Kappa mistik Japonya’da yaşayan bir tür canlı ve kitapta Kautagava’nın kendi çizimi de bulunuyor. 1900lü yılların başındaki Japonya’dan oldukça farklı bir kültür ve geleneklere sahip.
Bilinmeyen bir dünyaya bir Japon’un gitmesi ve oradaki yaşadıkları anlatılıyor. Ama bu kitapta benim en ilgimi çeken bir Kappa olan Filazof Magg’ın “Bir Aptaldan Özdeyişler” kitabından alıntılananlar. Bazıları şöyle
Aptallar her zaman kendilerinden başka herkesin aptal olduğunu sanırlar.
Bizim doğayı sevmemizin nedeni bir bakıma, onun bizi insanlar gibi kıksanmayışından, bizden insanlar gibi nefret etmeyinden dolayıdır.
En çok gıpta etitğimiz şey, henüz elde edemediğimiz şeylerdir.
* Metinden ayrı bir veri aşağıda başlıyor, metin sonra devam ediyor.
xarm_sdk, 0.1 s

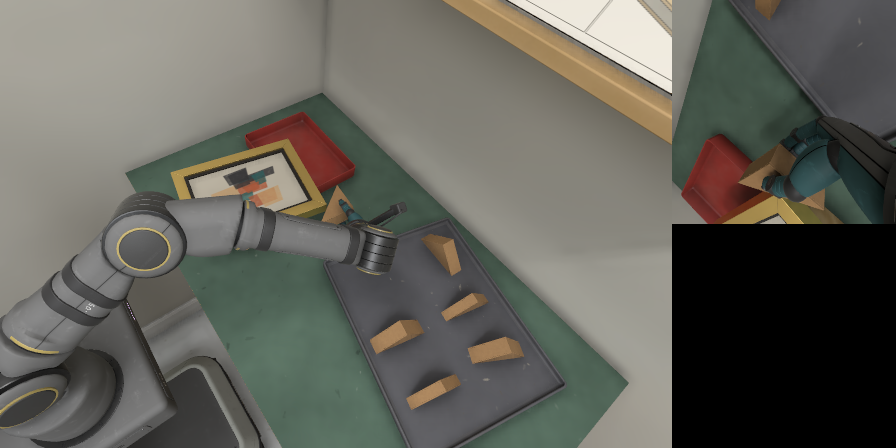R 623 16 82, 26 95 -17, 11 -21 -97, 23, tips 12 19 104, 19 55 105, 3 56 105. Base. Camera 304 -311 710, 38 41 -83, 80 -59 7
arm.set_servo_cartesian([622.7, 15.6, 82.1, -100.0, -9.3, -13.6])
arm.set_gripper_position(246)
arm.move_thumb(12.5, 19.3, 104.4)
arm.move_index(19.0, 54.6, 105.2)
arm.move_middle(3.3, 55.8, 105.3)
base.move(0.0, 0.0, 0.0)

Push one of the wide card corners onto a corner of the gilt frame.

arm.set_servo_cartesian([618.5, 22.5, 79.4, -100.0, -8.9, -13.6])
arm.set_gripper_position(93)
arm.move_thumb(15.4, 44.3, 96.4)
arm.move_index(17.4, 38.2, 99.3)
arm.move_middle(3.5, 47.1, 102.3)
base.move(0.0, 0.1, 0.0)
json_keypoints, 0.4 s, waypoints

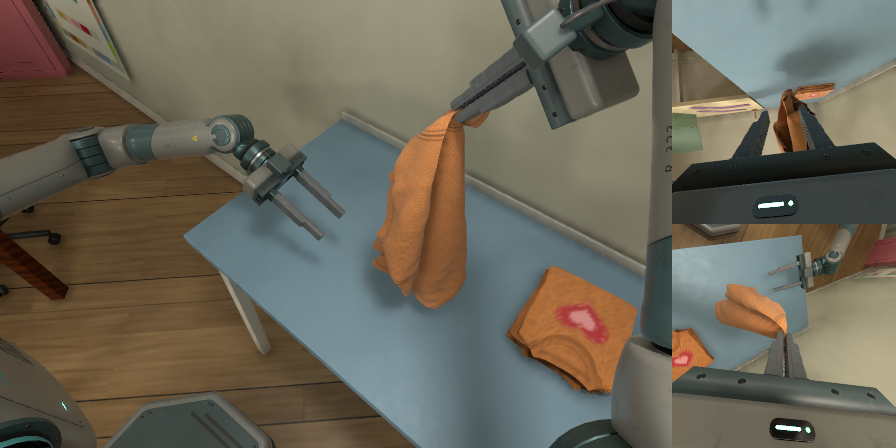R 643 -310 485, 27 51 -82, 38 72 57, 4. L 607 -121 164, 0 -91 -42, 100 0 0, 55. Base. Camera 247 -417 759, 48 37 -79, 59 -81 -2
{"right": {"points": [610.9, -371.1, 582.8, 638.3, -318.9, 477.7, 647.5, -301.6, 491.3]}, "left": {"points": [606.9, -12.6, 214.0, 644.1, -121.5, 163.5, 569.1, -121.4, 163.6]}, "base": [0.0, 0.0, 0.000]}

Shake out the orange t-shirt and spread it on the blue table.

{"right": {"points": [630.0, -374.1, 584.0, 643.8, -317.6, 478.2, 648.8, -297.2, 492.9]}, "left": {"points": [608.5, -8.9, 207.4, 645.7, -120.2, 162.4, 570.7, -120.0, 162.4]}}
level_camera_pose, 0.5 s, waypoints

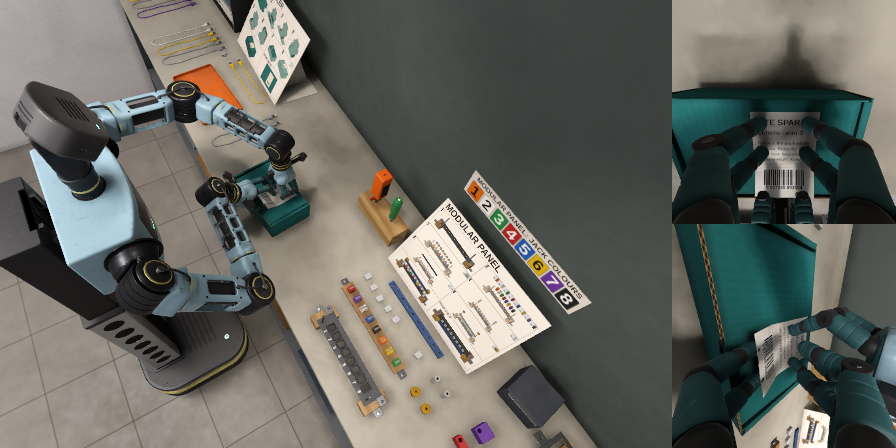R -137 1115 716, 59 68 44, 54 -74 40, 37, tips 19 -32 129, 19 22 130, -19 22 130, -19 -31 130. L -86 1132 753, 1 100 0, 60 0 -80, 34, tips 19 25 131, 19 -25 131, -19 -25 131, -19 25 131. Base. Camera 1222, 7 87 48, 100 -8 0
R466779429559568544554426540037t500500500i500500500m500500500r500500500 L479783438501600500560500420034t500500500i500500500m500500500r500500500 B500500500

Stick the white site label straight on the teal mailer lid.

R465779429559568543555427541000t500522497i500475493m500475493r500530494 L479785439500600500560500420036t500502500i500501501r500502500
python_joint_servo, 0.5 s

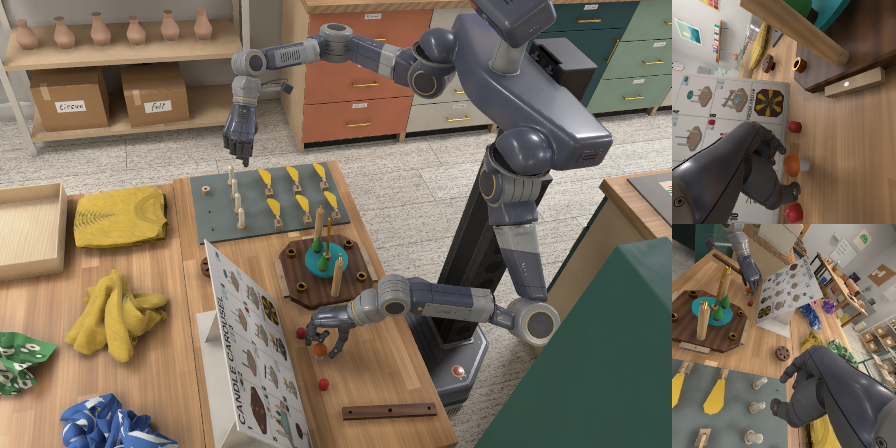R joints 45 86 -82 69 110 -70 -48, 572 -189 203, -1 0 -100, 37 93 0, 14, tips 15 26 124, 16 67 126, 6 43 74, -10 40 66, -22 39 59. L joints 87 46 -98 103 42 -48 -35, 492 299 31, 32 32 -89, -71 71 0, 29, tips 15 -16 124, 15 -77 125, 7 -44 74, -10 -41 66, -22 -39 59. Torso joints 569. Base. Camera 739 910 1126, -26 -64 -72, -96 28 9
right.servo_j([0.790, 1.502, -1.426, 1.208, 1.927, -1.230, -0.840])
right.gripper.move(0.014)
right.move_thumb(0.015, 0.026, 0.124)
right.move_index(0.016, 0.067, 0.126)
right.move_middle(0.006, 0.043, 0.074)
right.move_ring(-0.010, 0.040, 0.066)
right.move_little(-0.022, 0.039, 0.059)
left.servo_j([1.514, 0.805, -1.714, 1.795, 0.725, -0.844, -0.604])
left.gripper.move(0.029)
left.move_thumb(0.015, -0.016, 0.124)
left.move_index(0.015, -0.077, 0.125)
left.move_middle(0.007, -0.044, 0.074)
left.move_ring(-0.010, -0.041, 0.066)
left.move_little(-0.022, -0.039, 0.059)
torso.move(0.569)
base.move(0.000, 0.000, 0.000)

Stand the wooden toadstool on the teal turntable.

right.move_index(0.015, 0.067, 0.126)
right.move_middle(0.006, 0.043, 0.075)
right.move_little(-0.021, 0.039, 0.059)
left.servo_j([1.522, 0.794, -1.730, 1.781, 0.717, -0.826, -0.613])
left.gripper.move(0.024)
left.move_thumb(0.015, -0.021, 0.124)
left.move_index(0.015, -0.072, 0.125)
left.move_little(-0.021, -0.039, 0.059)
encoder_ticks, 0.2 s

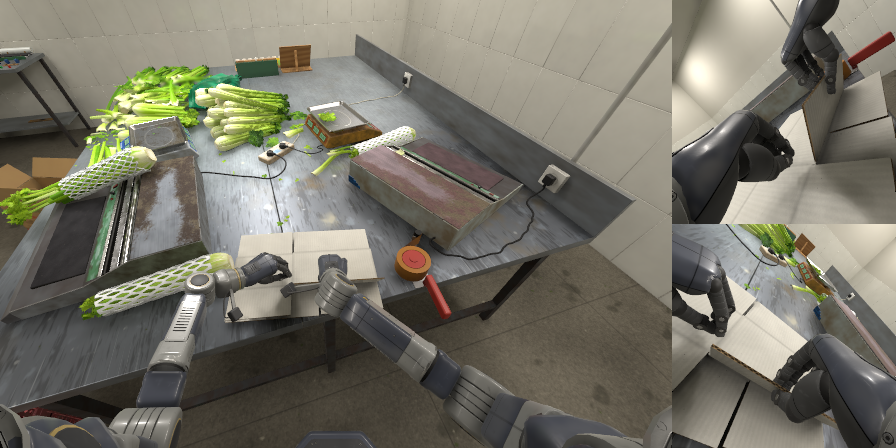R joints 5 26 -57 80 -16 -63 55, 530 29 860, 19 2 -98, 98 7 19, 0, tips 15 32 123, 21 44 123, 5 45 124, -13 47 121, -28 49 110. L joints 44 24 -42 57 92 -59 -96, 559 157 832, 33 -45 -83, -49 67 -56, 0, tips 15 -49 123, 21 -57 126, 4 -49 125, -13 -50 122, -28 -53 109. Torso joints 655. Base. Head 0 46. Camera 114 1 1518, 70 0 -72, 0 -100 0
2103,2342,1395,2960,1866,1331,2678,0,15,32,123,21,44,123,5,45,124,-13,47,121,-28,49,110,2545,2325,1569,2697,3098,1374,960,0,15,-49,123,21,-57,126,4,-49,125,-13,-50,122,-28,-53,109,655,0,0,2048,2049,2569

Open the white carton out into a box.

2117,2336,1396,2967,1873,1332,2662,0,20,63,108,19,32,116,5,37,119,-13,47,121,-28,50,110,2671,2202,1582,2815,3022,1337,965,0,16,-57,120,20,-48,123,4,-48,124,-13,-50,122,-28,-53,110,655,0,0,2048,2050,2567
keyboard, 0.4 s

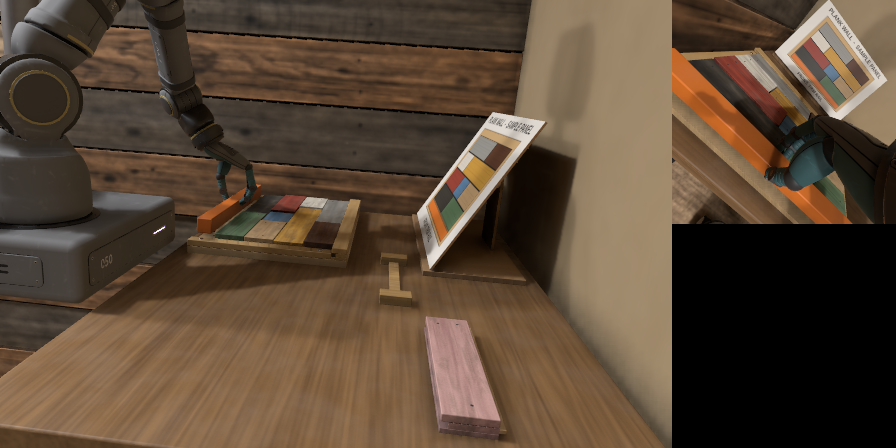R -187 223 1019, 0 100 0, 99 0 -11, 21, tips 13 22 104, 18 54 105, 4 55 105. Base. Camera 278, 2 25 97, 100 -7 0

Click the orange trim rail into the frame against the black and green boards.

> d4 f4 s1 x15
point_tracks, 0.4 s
Putların yıkılmasında herkes hemfikirdir, fakat kisme heykelin dikilmesine itiraz edemez. Ne varki, o mermer kaidelerin üstünde ancak tanrının ilahi ayrıcalığına mazhar olmuş kulları rahat ve kaygısız oturabilirler. Bunlar da aptallar, şerefsizler ve kahramanlardır.
Mutluluktan elemi, huzurdan can sıkıntısını ayırmak ya mümkün olmazsa?
Kendini savunmak, başkasını savunmaktan daha zordur. Şüphesi olan varsa bir avukata danışsın.
Kitapta en ilgimi çeken detay ise Fitzgerald Benjamin Button’ın Tuhaf Hikayesini 1921 yılında Amerika’da bir dergide yayınlıyor. Kappa 1927 yılında yayınlanıyor. Hemen hemen aynı yıllar. Kitapta şöyle bir bölüm var
“Kusura bakmayın bayım, siz yaşlı bir insandan çok çocuğa benziyorsunuz.
Ne o? Yoksa siz bilmiyor musunuz? Ben annemin karnından ak saçlı, ak sakallı bir ihtiyar olarak doğdum. Ondan sonra da her ne hikmetse yaşlandıkça gençleştim. Ve şimdi şu geçkin yaşımda görünüş olarak çocuktan farkım yok. Doğduğum zamanki ana yaşamıma 60 deyip, ondan sonra yaşadığım yılları da buna ilave edecek olursanız, şimdi herhalde 115/116 yaşında varım.”
Kitap Boğaziçi Yayınlarından tekrar basılmış. Benim okuduğum Ürün yayınlarına ait.
Kitabın tanıtım metninde ise şu ifadeler yer alıyor “Kutagava bu hikâyesinde, idealindeki dünya ile gerçek dünya arasındaki farkı hicve başvurarak anlatır. Değinmediği siyasal, toplumsal ve psikolojik sorun yok gibidir. Yapıtta toplumsal değerlerin göreceli oluşu, savaşın anlamsızlığı, kapitalizmin acımasızlığı, ekonomik sömürü, işçi kıyımları, kadın-erkek ilişkilerinin çarpıklığı, sanatçıların kibri, aydınların yalnızlığı, sansürlerin saçmalığı, ailevi ilişkilerdeki duygusal sömürü dile getirilmekte; din, edebiyat, parapsikoloji, basın-yayın gibi pek çok konu birbiri ardınca ilginç olaylar silsilesi içinde ele alınmaktadır.
Kappa yazılalı 83 yıl geçmiştir, fakat günümüz insanı hâlâ kendisini ve kendi sorunlarını Kappa’nın satırları arasında görebilir.”